Все с негодованием стали утверждать, что никто никогда и не думал ездить на спинах рабочих.
— Нет, сэр, — вскричал Гарфильд, — мы все делали для рабочих! Мы не на спинах их ездили, а давали им возможность жить. Мы создавали для них работу. Куда делись бы рабочие, если бы не мы?
— Куча благодеяний! — усмехнулся Берти. — Вы ездили на спинах рабочих тогда, когда представлялся случай, и очень часто для того, чтобы этот случай представился, вы отклонялись от прямой дороги.
— Неправда! — раздались голоса.
— А помните, в Сан-Франциско была забастовка возчиков, — невозмутимо продолжал Берти. — Эту забастовку подстроила Ассоциация Хозяев. Вы прекрасно это знаете… Я посвящен в подробности этого дела, ибо в этих же стенах оно возникло и обсуждалось. Сначала вы вызвали забастовку, а потом, сговорившись с городским головой и с начальником полиции, вы ее сорвали. Трогательно было видеть, как вы, филантропы, подбивали возчиков на забастовку, а потом сели им на шею. Позвольте, я еще не кончил. Помните, в прошлом году в Колорадо голосами рабочих был поддержан на выборах кандидат. Он не был утвержден! Вы знаете, почему! Вы прекрасно знаете, каким образом добились этого ваши братья, филантропы и капиталисты Колорадо. Это был опять-таки случай поприжать рабочих. В течение трех лет вы продержали в тюрьме председателя Союза Горнорабочих, подстроив обвинение его в убийстве, и добились того, что союз распался. Разве это не значит ездить на спинах рабочих? А троекратное отклонение прогрессивного подоходного налога? Вы утверждали, что это не соответствует конституции. А закон о восьмичасовом рабочем дне, который вы так блестяще провалили на последнем конгрессе? Но самым вопиющим из всех ваших поступков была борьба с профессиональными союзами. Вы ведь отлично знаете, как велась эта борьба! Вы подкупили Фарбурга — последнего председателя Американской Федерации Труда. Он был вашим ставленником, — ставленником всех трестов и ассоциаций хозяев, ибо всех их объединяла одна цель. Фарбург оказался предателем и сорвал забастовку. Вы добились того, что старая Американская Федерация Труда развалилась. Вы уничтожили Федерацию, но — чудаки — этим самым уничтожили и себя, ибо на смену Федерации возник М. Р. С. (Международный Рабочий Союз) — самая большая и прочная рабочая, организация Соединенных Штатов. Вы виноваты в ее возникновении, а стало быть, вы виноваты и в сегодняшней забастовке. Вы вынудили рабочих вместо Федерации организовать М. Р. С, а М. Р. С. устроил эту забастовку. И вы еще будете утверждать, что вы никогда не прижимали рабочих! Ха-ха!..
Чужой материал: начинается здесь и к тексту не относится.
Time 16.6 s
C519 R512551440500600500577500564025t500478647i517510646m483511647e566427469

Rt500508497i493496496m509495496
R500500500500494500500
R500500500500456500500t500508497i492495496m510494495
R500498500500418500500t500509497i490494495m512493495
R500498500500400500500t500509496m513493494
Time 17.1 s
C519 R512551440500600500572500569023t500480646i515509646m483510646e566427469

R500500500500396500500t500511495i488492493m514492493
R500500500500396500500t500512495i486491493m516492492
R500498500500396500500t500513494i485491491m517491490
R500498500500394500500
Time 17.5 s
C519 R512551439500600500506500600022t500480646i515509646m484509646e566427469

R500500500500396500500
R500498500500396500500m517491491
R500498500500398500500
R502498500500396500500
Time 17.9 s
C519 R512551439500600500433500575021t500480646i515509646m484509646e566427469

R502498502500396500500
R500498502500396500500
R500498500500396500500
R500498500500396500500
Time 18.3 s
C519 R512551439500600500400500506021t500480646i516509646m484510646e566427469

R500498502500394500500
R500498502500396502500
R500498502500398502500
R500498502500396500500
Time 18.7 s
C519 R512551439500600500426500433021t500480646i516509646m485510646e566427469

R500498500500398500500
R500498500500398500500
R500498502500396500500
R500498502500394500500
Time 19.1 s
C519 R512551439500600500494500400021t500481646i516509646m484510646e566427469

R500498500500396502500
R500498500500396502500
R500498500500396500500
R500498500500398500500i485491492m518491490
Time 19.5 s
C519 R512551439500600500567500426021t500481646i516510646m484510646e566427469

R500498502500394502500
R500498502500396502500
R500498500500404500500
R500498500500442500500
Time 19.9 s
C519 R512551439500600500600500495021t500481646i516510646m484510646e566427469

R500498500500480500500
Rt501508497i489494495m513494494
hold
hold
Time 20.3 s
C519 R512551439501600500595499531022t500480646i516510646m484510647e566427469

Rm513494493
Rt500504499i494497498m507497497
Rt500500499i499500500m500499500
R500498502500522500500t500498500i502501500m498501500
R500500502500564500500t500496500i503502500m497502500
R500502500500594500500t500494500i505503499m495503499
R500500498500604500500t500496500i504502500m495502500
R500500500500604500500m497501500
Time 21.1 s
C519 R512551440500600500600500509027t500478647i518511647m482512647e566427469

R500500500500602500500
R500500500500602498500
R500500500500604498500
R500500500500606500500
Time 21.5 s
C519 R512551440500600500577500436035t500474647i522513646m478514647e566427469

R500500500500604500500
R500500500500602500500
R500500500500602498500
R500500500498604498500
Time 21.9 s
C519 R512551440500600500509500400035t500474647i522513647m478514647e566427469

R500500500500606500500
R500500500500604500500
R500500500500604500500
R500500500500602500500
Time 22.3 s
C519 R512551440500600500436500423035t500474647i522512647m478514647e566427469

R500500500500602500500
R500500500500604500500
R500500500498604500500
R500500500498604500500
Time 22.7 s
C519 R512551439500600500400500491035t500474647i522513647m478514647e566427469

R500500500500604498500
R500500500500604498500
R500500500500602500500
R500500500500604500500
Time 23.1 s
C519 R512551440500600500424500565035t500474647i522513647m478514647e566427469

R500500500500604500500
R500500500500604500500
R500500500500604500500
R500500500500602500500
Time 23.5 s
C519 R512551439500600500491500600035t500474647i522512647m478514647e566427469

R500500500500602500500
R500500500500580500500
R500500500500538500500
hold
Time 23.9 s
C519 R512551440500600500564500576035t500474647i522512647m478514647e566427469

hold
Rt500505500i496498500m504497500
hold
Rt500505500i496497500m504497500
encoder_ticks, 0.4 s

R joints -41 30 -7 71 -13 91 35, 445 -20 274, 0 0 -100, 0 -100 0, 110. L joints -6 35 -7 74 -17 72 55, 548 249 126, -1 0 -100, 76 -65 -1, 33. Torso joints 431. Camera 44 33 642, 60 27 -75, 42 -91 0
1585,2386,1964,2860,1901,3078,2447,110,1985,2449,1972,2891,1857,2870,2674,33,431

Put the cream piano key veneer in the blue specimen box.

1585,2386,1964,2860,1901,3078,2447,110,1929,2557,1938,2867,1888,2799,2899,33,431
На этот раз никто ничего не возразил. Один только Гарфильд пробормотал в свою защиту:
— Нас вынуждали обстоятельства. Приходилось отстаивать себя.
— Этого вопроса я не касаюсь, — ответил Берти, — меня только возмущает, зачем вы стонете теперь, испробовав вкус лекарства, приготовленного вами же. Вы уже не раз срывали забастовки, чтобы подчинить себе рабочих. Теперь рабочие выработали план, чтобы, в свою очередь, подчинить себе вас. Они желают, чтобы на службу принимали только членов профессиональных союзов, и если вы на это не согласитесь, вам придется умирать с голоду.
— Я полагаю, что вы сами пользовались всеми теми способами скрутить рабочих, о которых вы изволили только что упомянуть, — саркастически заметил Брентвуд, один из самых хитрых и желчных адвокатов. — Сообщники не лучше вора! Вы лично не прижимали рабочих, однако свою долго добычи вы все-таки получали.
— Ну, это к делу не относится, — протянул Берти. — Вы рассуждаете не лучше Гановера, когда ссылаетесь на моральный элемент. Я ведь не говорю, что хорошо, что плохо. Все это просто отвратительная игра; меня возмущает не то, что вы прижимали рабочих, а то, что вы теперь стонете и охаете! Совершенно верно, я пользовался всеми благами, полученными от эксплуатации рабочих, — спасибо вам, джентльмены, — сам при этом не ударяя палец о палец. Вы это сделали за меня, а сам я этим не занимался вовсе не потому, что я добродетельнее вас. Просто мои отец и почтенные дядюшки оставили мне столько денег, что я мог без труда заплатить вам за эту грязную работу.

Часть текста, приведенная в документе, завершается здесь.